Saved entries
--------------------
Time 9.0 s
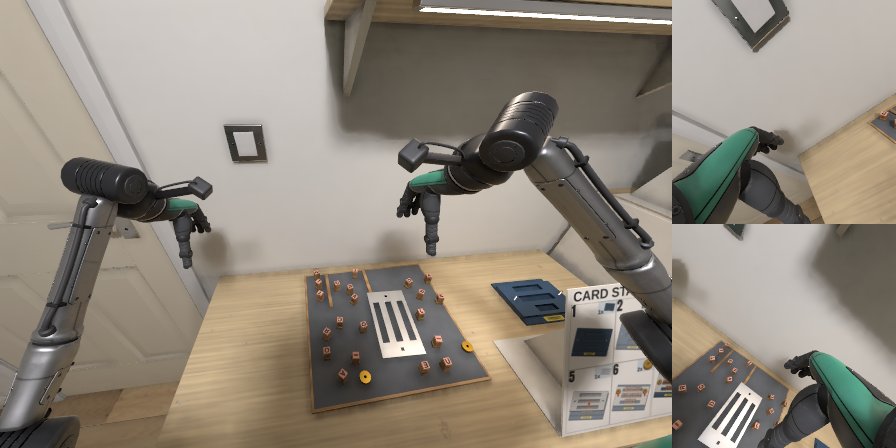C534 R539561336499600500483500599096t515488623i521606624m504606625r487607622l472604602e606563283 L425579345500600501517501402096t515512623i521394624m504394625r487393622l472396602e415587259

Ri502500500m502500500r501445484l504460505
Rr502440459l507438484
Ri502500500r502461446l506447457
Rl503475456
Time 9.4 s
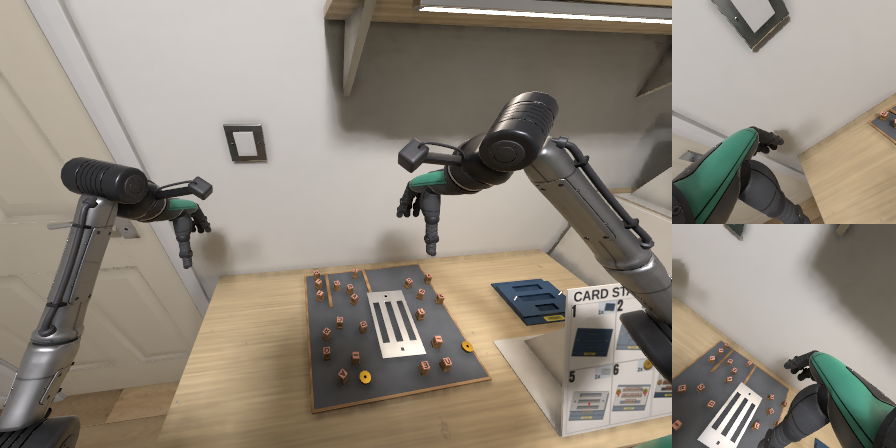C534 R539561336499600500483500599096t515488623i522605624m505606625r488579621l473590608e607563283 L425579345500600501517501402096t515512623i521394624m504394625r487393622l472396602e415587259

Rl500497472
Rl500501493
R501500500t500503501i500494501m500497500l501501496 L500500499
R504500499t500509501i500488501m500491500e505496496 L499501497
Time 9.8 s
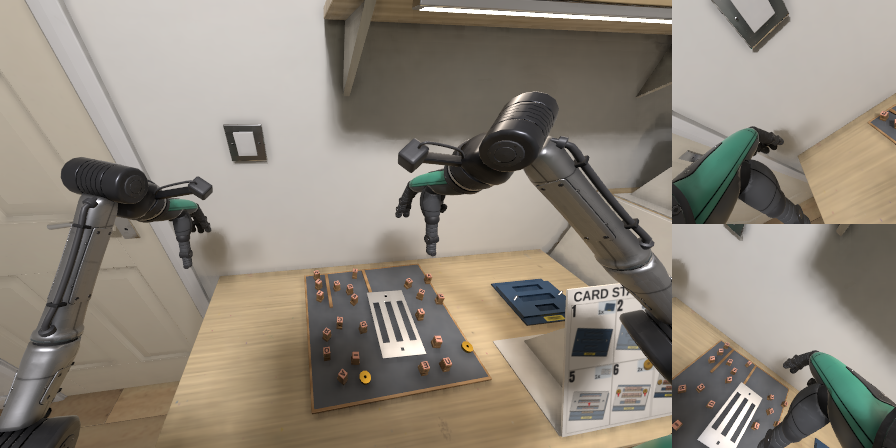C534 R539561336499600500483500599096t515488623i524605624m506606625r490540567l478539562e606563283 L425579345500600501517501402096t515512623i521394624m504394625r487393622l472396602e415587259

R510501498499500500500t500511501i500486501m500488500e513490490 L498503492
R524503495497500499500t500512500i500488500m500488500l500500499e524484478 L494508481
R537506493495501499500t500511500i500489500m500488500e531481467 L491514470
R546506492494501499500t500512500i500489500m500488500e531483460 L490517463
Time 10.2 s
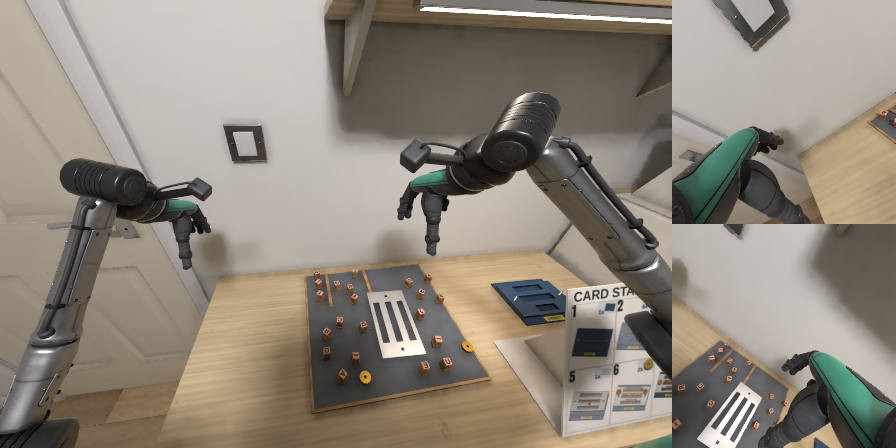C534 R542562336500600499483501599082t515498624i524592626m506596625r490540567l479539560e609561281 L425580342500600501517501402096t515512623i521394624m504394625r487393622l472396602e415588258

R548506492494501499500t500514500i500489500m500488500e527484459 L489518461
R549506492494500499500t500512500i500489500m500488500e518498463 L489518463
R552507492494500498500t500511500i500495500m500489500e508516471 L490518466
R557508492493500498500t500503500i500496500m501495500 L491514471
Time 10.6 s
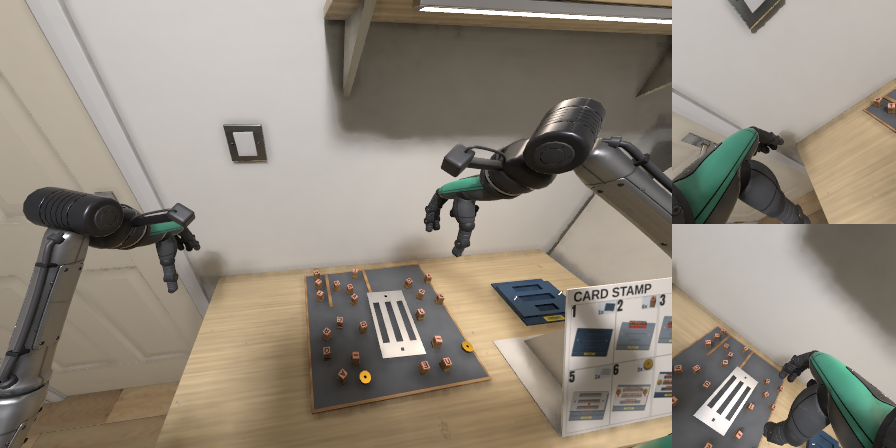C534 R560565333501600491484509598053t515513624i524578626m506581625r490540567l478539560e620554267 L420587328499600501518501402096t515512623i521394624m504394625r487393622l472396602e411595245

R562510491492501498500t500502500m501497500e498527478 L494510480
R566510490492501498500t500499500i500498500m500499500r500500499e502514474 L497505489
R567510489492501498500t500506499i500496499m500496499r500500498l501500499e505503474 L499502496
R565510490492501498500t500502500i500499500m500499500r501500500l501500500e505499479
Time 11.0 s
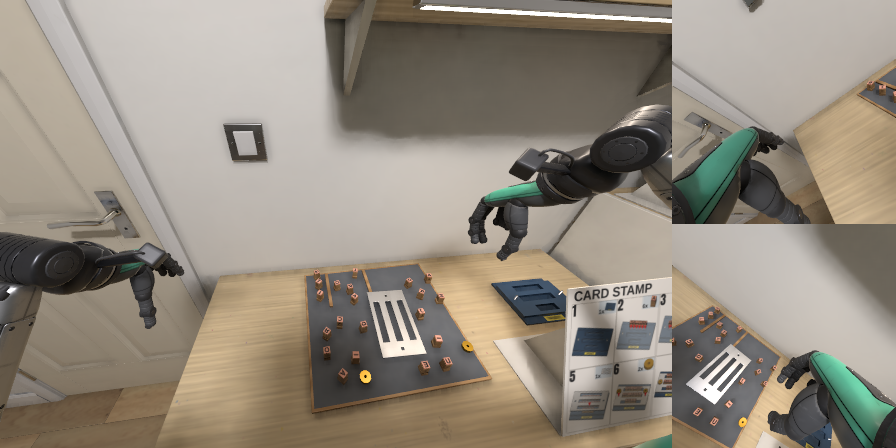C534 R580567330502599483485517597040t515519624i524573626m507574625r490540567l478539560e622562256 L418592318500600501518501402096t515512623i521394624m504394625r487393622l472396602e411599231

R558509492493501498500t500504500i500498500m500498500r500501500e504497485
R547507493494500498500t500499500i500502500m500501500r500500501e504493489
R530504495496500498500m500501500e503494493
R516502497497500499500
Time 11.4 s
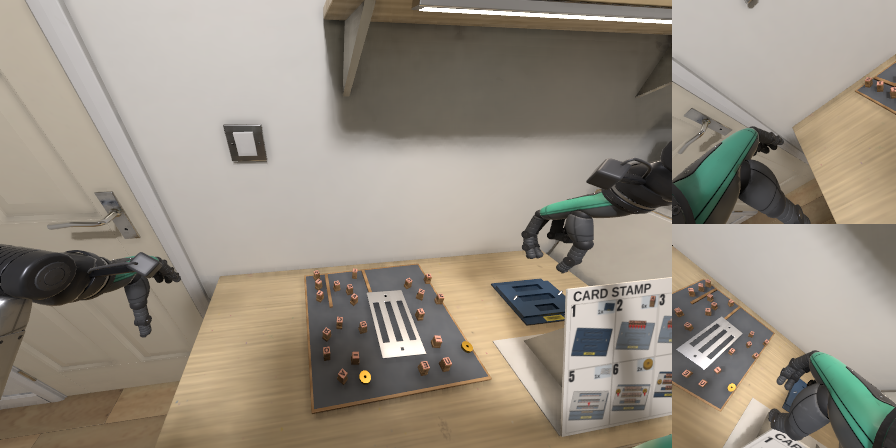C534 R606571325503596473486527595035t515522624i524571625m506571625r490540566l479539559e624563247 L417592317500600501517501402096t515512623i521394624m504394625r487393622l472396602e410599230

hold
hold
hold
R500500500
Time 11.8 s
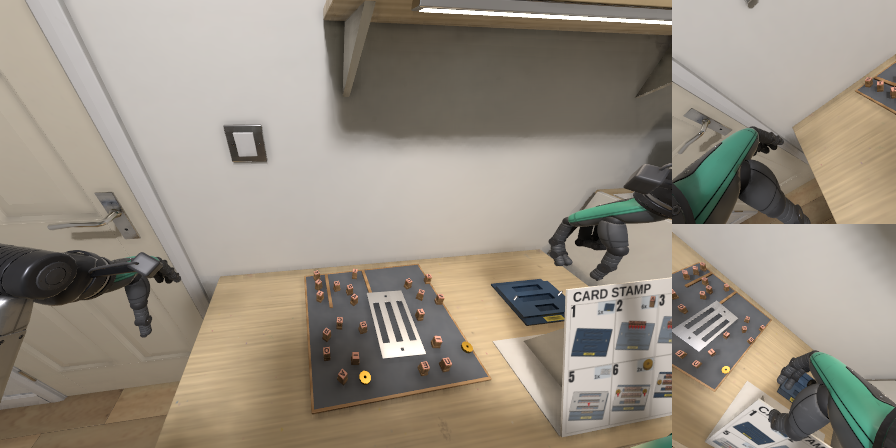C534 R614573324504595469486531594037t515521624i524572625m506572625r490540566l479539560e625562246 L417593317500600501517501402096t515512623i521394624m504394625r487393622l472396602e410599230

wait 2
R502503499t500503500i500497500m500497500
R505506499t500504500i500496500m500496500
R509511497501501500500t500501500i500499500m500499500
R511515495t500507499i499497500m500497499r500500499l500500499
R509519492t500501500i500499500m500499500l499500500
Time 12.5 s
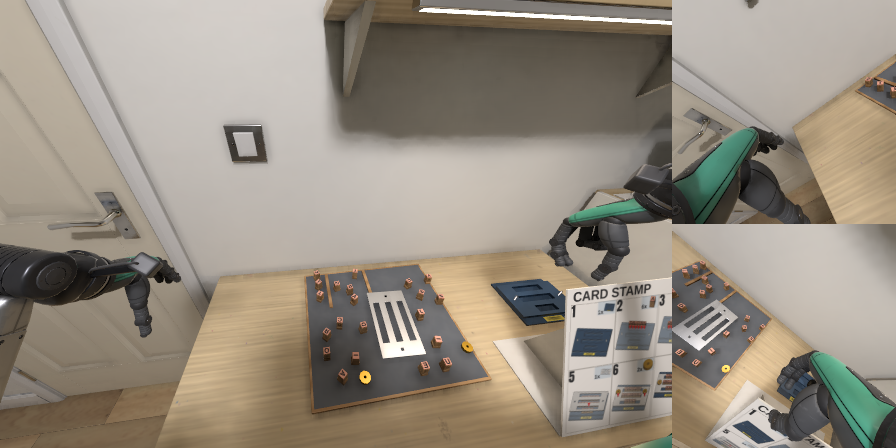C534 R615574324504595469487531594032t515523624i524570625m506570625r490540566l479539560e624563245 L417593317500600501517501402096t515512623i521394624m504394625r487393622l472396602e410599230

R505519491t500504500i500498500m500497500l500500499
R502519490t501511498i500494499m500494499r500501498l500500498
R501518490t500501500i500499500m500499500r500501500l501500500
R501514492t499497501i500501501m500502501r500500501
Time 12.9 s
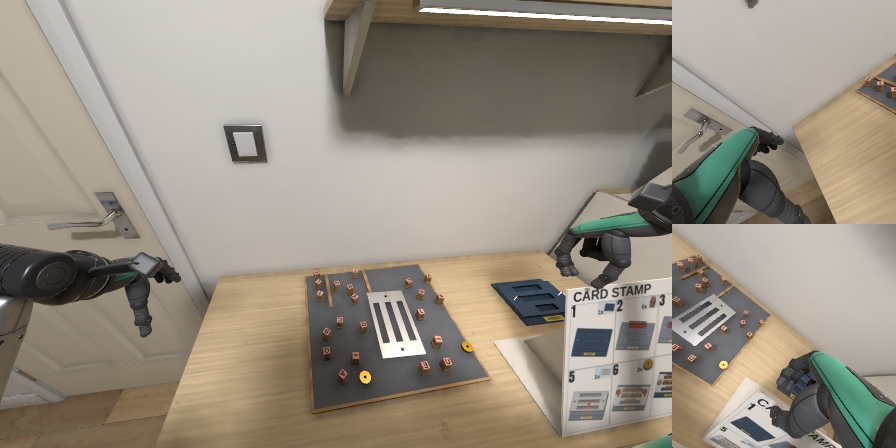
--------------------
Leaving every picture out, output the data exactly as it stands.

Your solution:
Time 9.0 s
C534 R539561336499600500483500599096t515488623i521606624m504606625r487607622l472604602e606563283 L425579345500600501517501402096t515512623i521394624m504394625r487393622l472396602e415587259

Ri502500500m502500500r501445484l504460505
Rr502440459l507438484
Ri502500500r502461446l506447457
Rl503475456
Time 9.4 s
C534 R539561336499600500483500599096t515488623i522605624m505606625r488579621l473590608e607563283 L425579345500600501517501402096t515512623i521394624m504394625r487393622l472396602e415587259

Rl500497472
Rl500501493
R501500500t500503501i500494501m500497500l501501496 L500500499
R504500499t500509501i500488501m500491500e505496496 L499501497
Time 9.8 s
C534 R539561336499600500483500599096t515488623i524605624m506606625r490540567l478539562e606563283 L425579345500600501517501402096t515512623i521394624m504394625r487393622l472396602e415587259

R510501498499500500500t500511501i500486501m500488500e513490490 L498503492
R524503495497500499500t500512500i500488500m500488500l500500499e524484478 L494508481
R537506493495501499500t500511500i500489500m500488500e531481467 L491514470
R546506492494501499500t500512500i500489500m500488500e531483460 L490517463
Time 10.2 s
C534 R542562336500600499483501599082t515498624i524592626m506596625r490540567l479539560e609561281 L425580342500600501517501402096t515512623i521394624m504394625r487393622l472396602e415588258

R548506492494501499500t500514500i500489500m500488500e527484459 L489518461
R549506492494500499500t500512500i500489500m500488500e518498463 L489518463
R552507492494500498500t500511500i500495500m500489500e508516471 L490518466
R557508492493500498500t500503500i500496500m501495500 L491514471
Time 10.6 s
C534 R560565333501600491484509598053t515513624i524578626m506581625r490540567l478539560e620554267 L420587328499600501518501402096t515512623i521394624m504394625r487393622l472396602e411595245

R562510491492501498500t500502500m501497500e498527478 L494510480
R566510490492501498500t500499500i500498500m500499500r500500499e502514474 L497505489
R567510489492501498500t500506499i500496499m500496499r500500498l501500499e505503474 L499502496
R565510490492501498500t500502500i500499500m500499500r501500500l501500500e505499479
Time 11.0 s
C534 R580567330502599483485517597040t515519624i524573626m507574625r490540567l478539560e622562256 L418592318500600501518501402096t515512623i521394624m504394625r487393622l472396602e411599231

R558509492493501498500t500504500i500498500m500498500r500501500e504497485
R547507493494500498500t500499500i500502500m500501500r500500501e504493489
R530504495496500498500m500501500e503494493
R516502497497500499500
Time 11.4 s
C534 R606571325503596473486527595035t515522624i524571625m506571625r490540566l479539559e624563247 L417592317500600501517501402096t515512623i521394624m504394625r487393622l472396602e410599230

hold
hold
hold
R500500500
Time 11.8 s
C534 R614573324504595469486531594037t515521624i524572625m506572625r490540566l479539560e625562246 L417593317500600501517501402096t515512623i521394624m504394625r487393622l472396602e410599230

wait 2
R502503499t500503500i500497500m500497500
R505506499t500504500i500496500m500496500
R509511497501501500500t500501500i500499500m500499500
R511515495t500507499i499497500m500497499r500500499l500500499
R509519492t500501500i500499500m500499500l499500500
Time 12.5 s
C534 R615574324504595469487531594032t515523624i524570625m506570625r490540566l479539560e624563245 L417593317500600501517501402096t515512623i521394624m504394625r487393622l472396602e410599230

R505519491t500504500i500498500m500497500l500500499
R502519490t501511498i500494499m500494499r500501498l500500498
R501518490t500501500i500499500m500499500r500501500l501500500
R501514492t499497501i500501501m500502501r500500501
Time 12.9 s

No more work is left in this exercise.